Is the time independent Schrodinger equation commutative?

[etotheipi]

Homework Statement

A particle moves in the potential $V(x) = -\frac{\hbar^2}{m} \text{sech}^2{x}$. Show that $A^{\dagger}A \psi = (\mathcal{E} + 1)\psi$ where $\mathcal{E} = \frac{2mE}{\hbar^2}$ and $A = \frac{d}{dx} + \tanh{x}$, $A^{\dagger} = -\frac{d}{dx} + \tanh{x}$.

Hence show that the ground state has $\mathcal{E} \geq -1$ and that a wavefunction $\psi_0(x)$ has an energy eigenstate with $\mathcal{E} = -1$ iff $\frac{d\psi_0}{dx} + \tanh{(x)} \psi_0 = 0$ and find $\psi_0(x)$.

Relevant Equations

N/A

I'm falling at the first hurdle here; the time independent Schrodinger becomes $$-\frac{\hbar^2}{2m} \psi''(x) - \frac{\hbar^2}{m}\text{sech}^2(x) \psi(x) = E\psi(x)$$ $$\left(-\frac{d^2}{dx^2} - 2\text{sech}^2(x) \right)\psi(x) = \frac{2mE}{\hbar^2}\psi(x) = \mathcal{E} \psi(x)$$ $$\left(-\frac{d^2}{dx^2} + 2\tanh^2(x) \right)\psi(x) = (\mathcal{E}+2) \psi(x)$$ But this can't be right since $A^{\dagger}A = \tanh^2(x) - \frac{d^2}{dx^2}$ and I've also got a 2 on the other side.

I wondered if anyone could point out my mistake?

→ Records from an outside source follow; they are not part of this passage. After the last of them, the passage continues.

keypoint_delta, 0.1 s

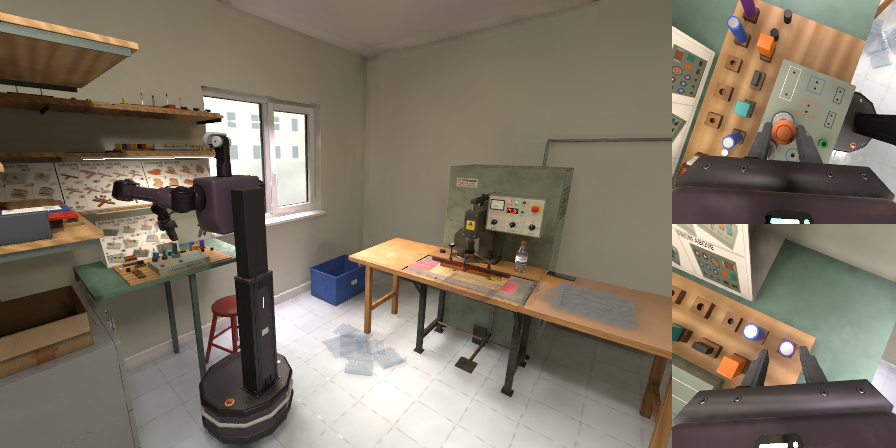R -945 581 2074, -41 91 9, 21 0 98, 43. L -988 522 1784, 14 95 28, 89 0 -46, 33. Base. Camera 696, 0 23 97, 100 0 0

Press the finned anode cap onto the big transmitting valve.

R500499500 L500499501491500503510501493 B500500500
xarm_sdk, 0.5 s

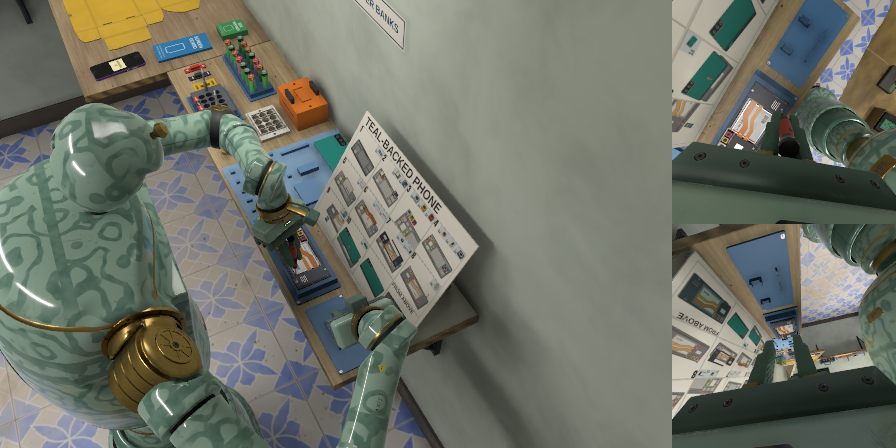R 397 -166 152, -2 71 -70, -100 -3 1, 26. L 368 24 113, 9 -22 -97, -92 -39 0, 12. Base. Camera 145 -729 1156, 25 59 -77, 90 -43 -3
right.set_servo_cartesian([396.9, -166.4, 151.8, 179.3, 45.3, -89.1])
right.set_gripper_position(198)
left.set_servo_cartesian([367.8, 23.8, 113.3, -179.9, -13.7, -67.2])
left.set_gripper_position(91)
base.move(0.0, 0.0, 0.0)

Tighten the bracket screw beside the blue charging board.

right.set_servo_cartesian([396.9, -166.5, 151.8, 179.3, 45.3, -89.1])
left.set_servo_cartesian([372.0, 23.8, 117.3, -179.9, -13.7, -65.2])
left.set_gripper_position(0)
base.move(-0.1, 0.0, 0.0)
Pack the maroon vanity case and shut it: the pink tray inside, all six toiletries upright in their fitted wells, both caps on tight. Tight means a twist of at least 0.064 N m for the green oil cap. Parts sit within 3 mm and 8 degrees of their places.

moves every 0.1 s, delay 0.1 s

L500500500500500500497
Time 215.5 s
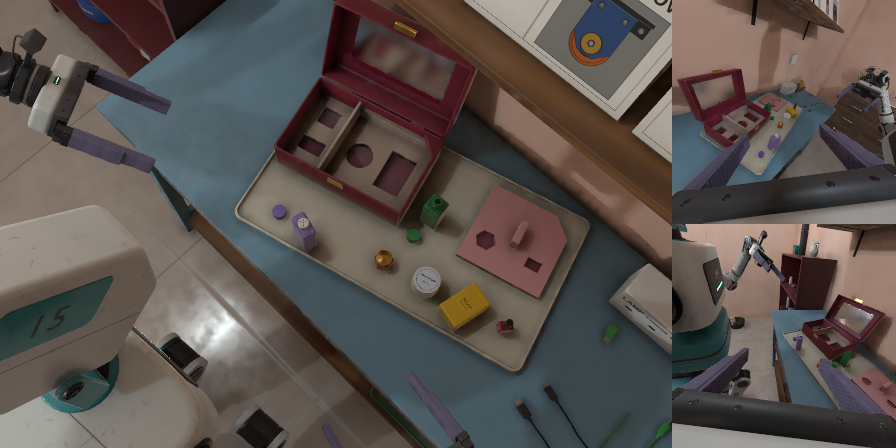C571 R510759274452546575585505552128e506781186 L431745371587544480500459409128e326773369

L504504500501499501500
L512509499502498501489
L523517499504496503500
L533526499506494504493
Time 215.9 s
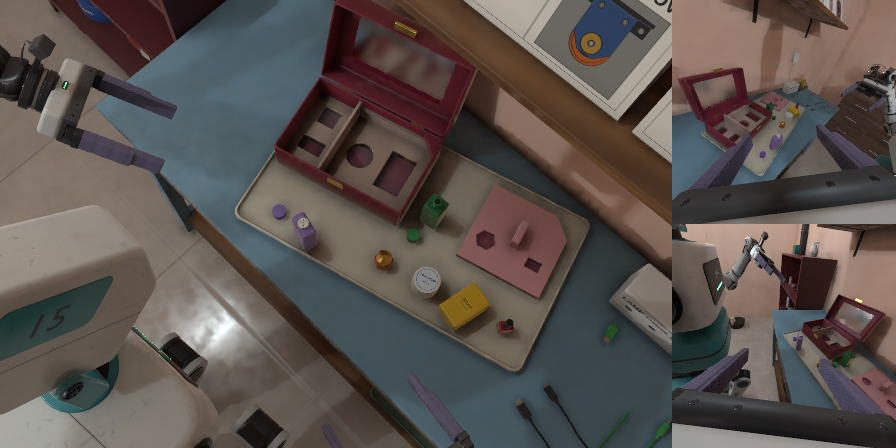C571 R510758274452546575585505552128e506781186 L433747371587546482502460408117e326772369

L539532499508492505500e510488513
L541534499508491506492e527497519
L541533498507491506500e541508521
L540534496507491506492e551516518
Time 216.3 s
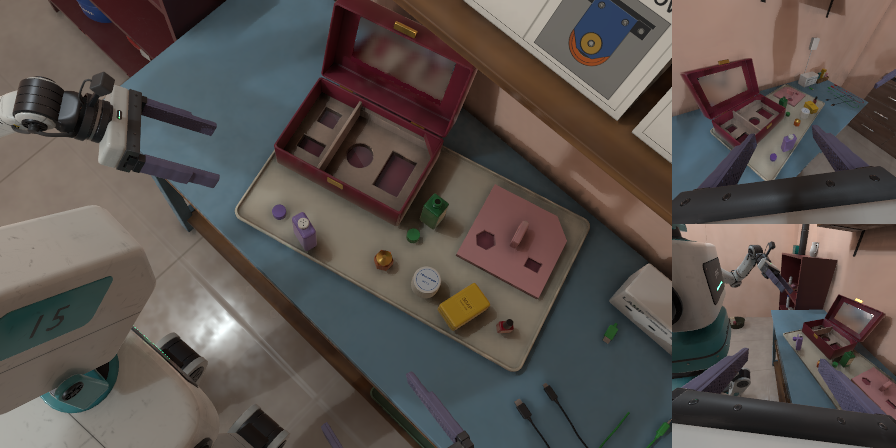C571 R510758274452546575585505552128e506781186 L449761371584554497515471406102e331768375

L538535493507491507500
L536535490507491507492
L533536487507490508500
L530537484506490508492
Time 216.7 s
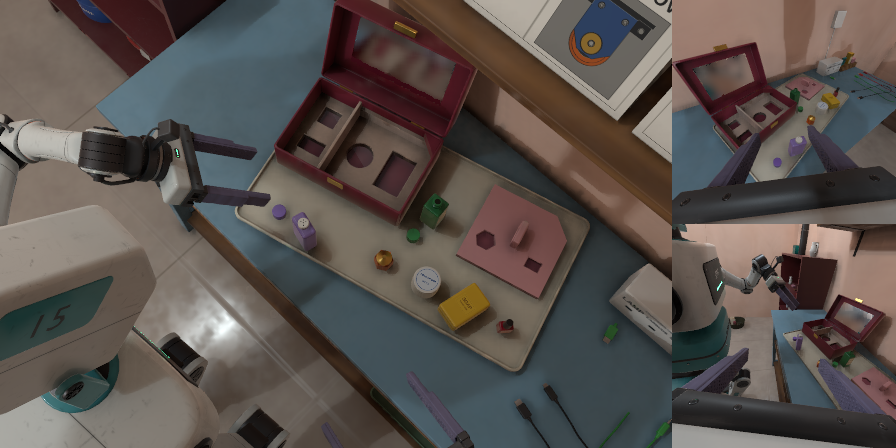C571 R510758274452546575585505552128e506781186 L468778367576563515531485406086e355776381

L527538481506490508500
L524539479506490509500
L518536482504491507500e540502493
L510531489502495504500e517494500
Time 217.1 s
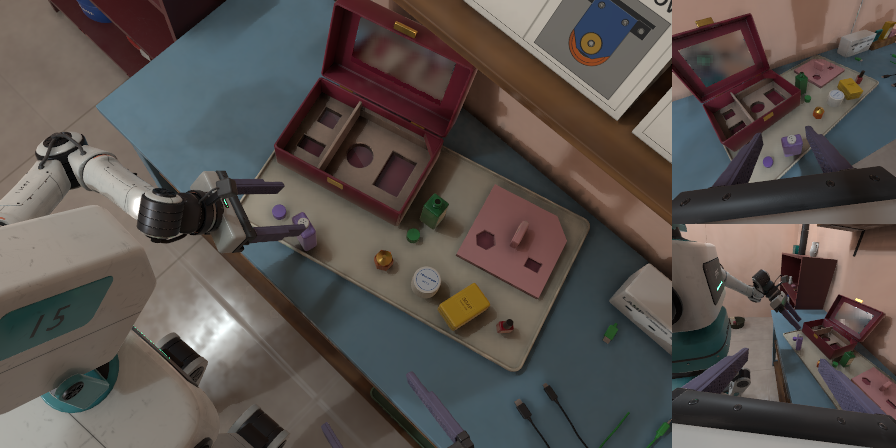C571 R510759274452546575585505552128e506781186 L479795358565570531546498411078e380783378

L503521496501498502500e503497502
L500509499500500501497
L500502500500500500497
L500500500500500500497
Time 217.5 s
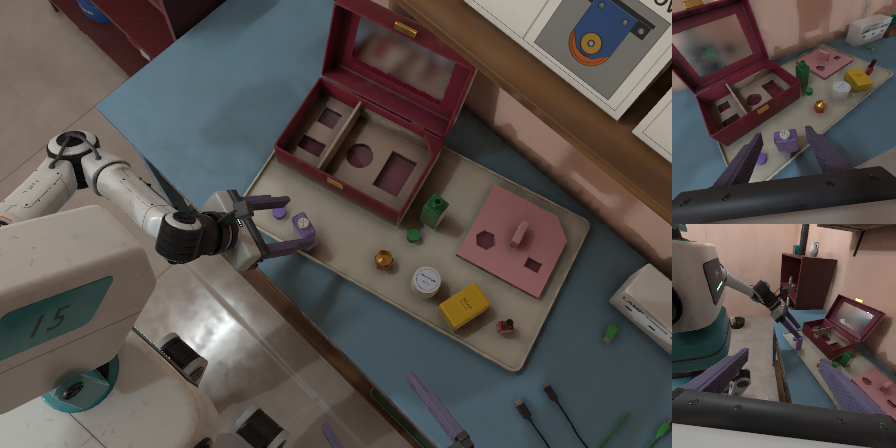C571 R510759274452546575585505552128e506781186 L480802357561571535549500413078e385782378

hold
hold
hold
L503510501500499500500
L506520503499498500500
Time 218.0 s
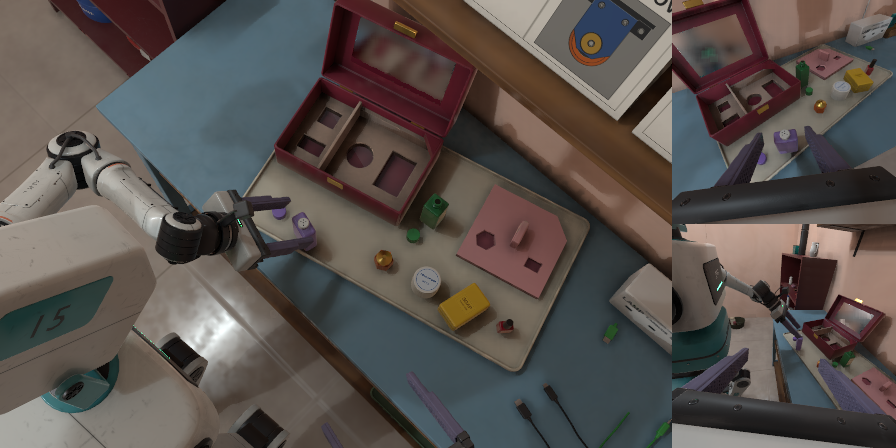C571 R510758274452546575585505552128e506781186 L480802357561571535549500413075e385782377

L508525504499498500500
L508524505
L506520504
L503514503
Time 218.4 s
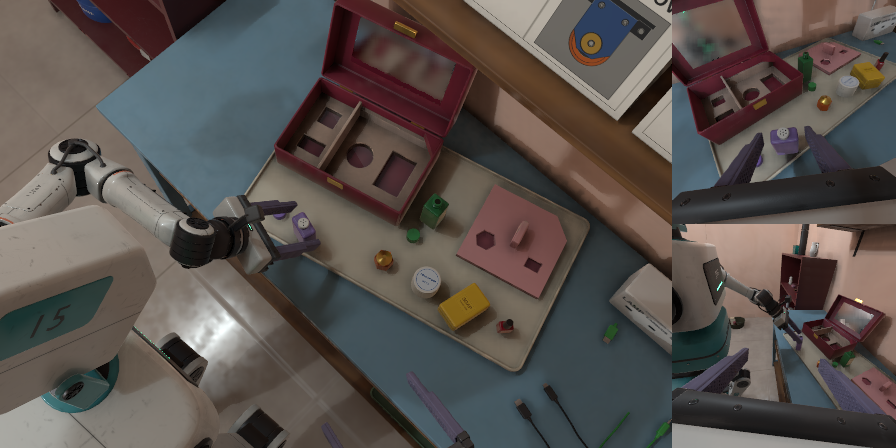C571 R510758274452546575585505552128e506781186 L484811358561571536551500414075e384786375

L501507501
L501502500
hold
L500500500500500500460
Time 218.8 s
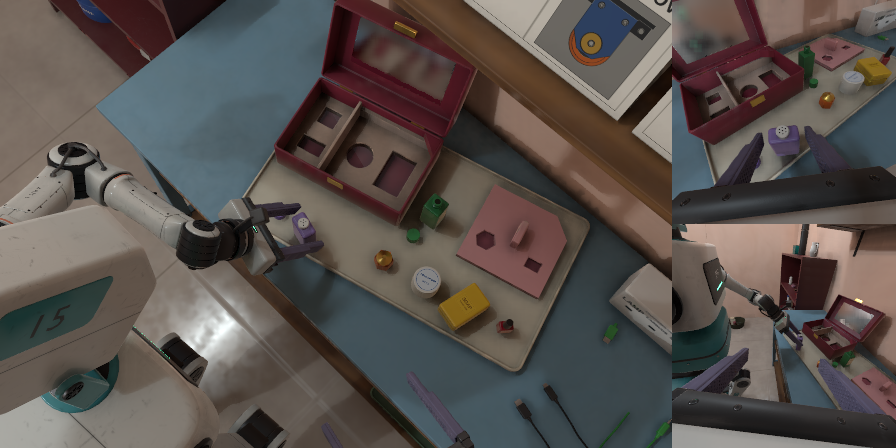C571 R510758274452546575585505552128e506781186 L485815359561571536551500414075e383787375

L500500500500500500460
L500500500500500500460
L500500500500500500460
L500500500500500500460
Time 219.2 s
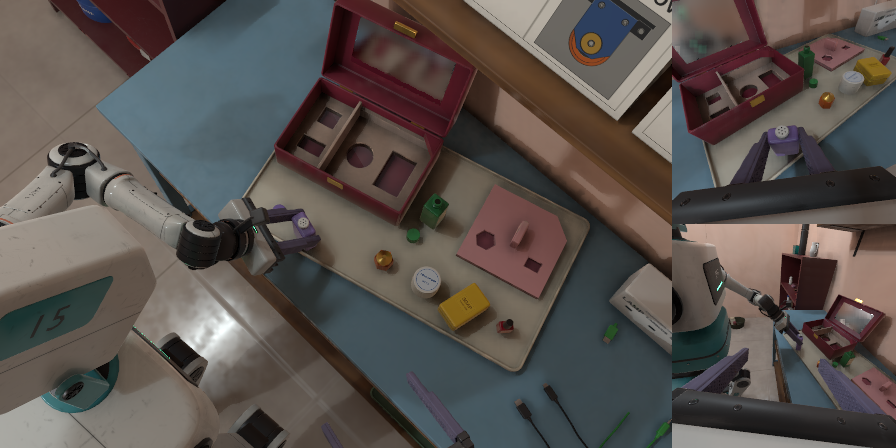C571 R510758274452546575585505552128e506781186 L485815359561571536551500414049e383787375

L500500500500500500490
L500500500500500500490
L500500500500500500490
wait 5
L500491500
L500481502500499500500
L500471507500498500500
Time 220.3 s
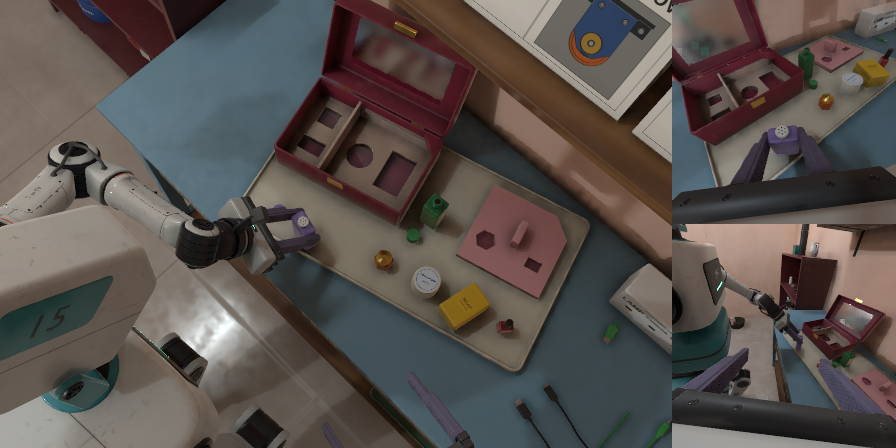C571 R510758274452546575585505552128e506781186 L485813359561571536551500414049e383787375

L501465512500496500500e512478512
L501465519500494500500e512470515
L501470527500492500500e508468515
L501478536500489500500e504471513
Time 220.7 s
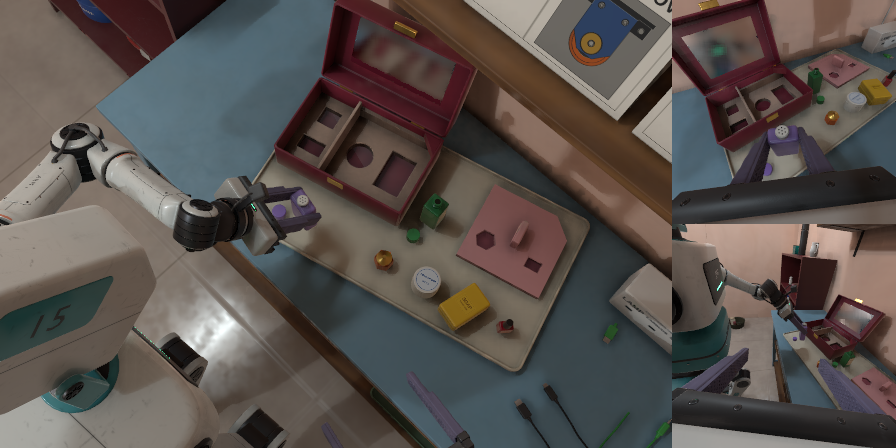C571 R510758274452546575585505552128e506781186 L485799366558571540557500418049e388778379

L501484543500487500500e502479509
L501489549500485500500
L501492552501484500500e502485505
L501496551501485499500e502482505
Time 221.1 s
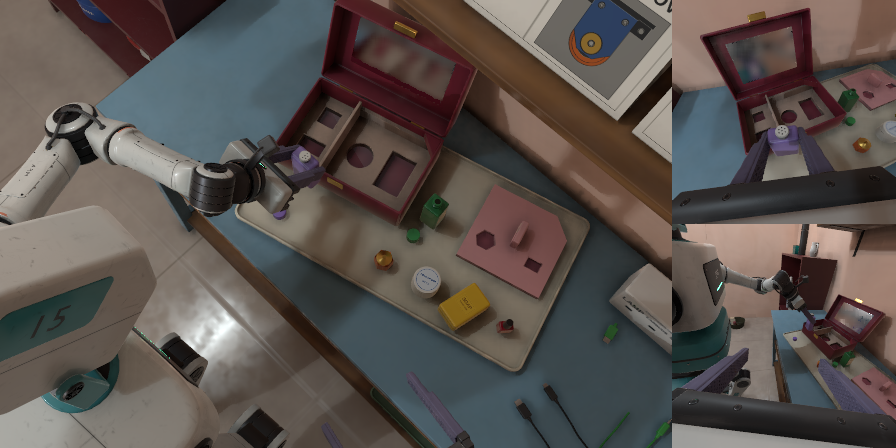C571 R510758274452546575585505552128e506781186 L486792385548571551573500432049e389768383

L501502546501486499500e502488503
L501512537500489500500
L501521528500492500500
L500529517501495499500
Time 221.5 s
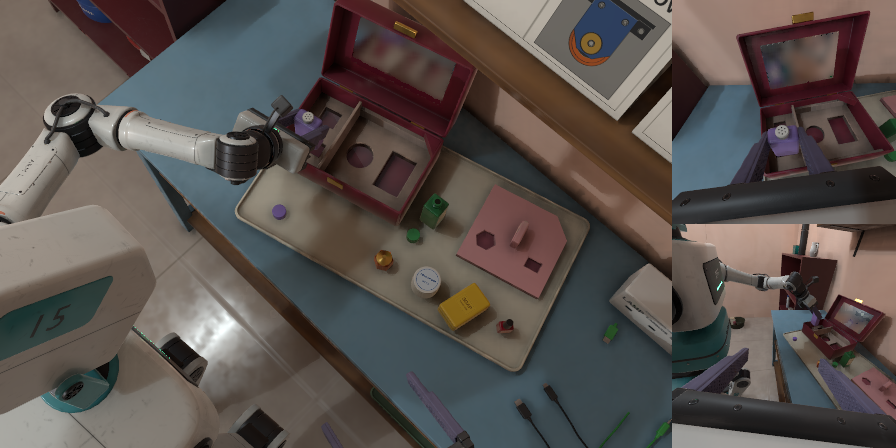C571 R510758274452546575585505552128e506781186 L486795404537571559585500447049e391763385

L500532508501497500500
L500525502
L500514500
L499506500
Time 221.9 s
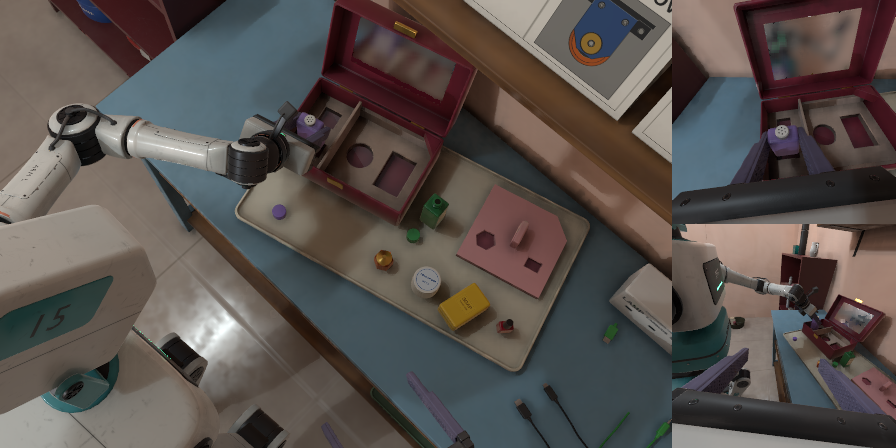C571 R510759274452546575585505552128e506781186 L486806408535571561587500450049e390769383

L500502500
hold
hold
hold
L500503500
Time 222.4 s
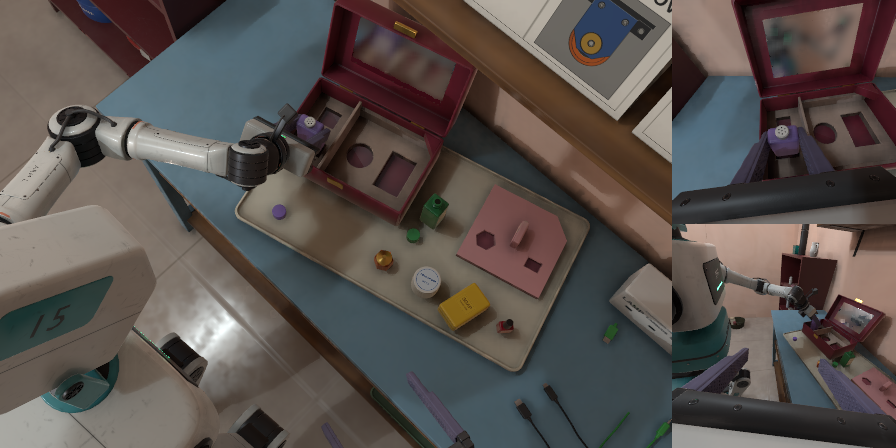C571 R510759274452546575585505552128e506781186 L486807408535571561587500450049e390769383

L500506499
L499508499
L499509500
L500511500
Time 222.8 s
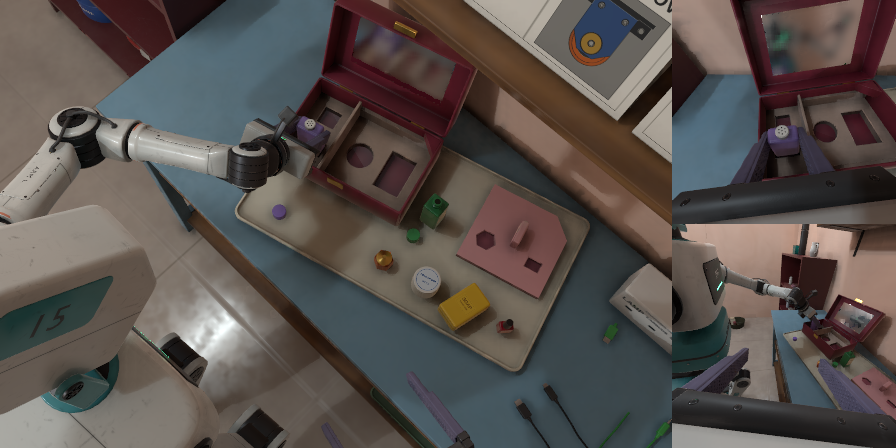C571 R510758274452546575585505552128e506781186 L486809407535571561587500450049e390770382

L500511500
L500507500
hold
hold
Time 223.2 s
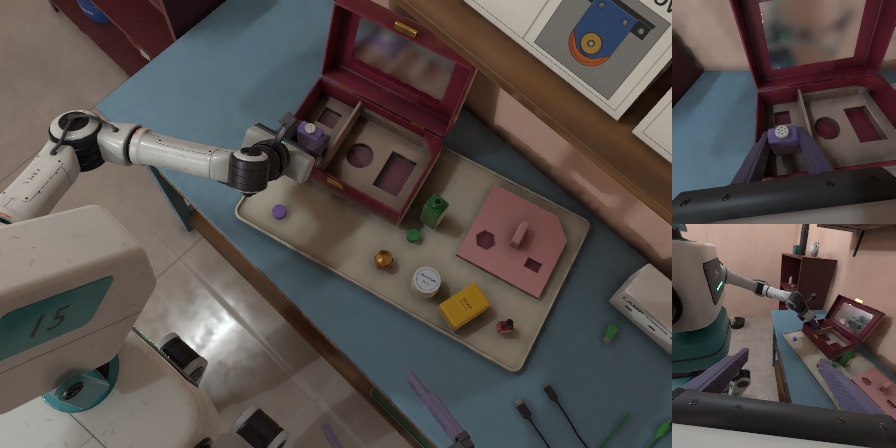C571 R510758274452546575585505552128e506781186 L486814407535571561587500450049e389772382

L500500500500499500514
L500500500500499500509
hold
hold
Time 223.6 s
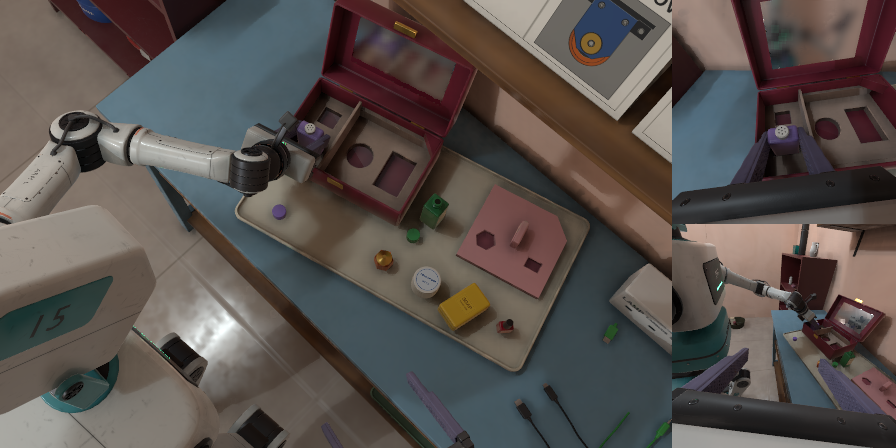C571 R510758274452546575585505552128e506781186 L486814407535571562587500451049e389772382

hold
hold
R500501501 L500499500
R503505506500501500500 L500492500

Thanks!

 

[anuttarasammyak]

Applying coefficient 1/2 on V(x) seems to satisfy the given relation.

 

[etotheipi]

Applying coefficient 1/2 on V(x) seems to satisfy the given relation.

I noticed that but the source of these questions is usually very reliable so I thought there's no way it could be a mistake! But if you say so also, then I am happy to correct it and work from that. Thanks!

 

[etotheipi]

A further question; with an integrating factor and then with some normalisation I can find $$\psi(x) = \frac{1}{\sqrt{2}\cosh{x}}$$ for the equation $\frac{d\psi}{dx} + \tanh{x} \psi(x) = 0$. But how was it possible to obtain this differential equation from the second order one above? We know that $A^{\dagger}A$ has eigenvalues greater than or equal to zero.

 

[anuttarasammyak]

I found my post #2 was wrong. From OP
(-\frac{d^2}{dx^2}+2\tanh^2 x -1)\psi(x)=(\epsilon+1) \psi(x)
(-\frac{d}{dx}+\tanh x)(\frac{d}{dx}+\tanh x)\psi(x)=(\epsilon+1) \psi(x)
using
-\frac{d}{dx}(\tanh x\ \psi(x))= (-1 + tanh^2x)\psi(x) - \tanh x \frac{d}{dx}\psi(x)<br />

 

[etotheipi]

I found my post #2 was wrong.

How so? It gives the correct result: $$ \begin{align*}-\frac{\hbar^2}{2m} \psi''(x) - \frac{\hbar^2}{2m}\text{sech}^2(x) \psi(x) &= E\psi(x) \\ \left(-\frac{d^2}{dx^2} - \text{sech}^2(x) \right)\psi(x) &= \frac{2mE}{\hbar^2}\psi(x) = \mathcal{E} \psi(x) \\ A^{\dagger}A \psi(x) = \left(-\frac{d^2}{dx^2} + \tanh^2(x) \right)\psi(x) &= (\mathcal{E}+1) \psi(x) \end{align*}$$

 

[anuttarasammyak]

We have forgotten the term
-\frac{d \tanh x }{dx} \psi(x)

 

[etotheipi]

We have forgotten about the term
-\frac{d \tanh x }{dx} \psi(x)

I'm sorry, I don't follow. Isn't it just a difference of two squares? That along with $\tanh^2(x) + \text{sech}^2(x) = 1$.

 

[anuttarasammyak]

(-\frac{d}{dx}+\tanh x)(\frac{d}{dx}+\tanh x)\psi(x)=-\frac{d^2 \psi(x)}{dx^2}+\tanh x\frac{d \psi(x)}{dx}+\tanh^2 x\ \psi(x)-\frac{d}{dx}[\tanh x\ \psi(x)]

 

[etotheipi]

Ah okay, yes you're right it's not commutative.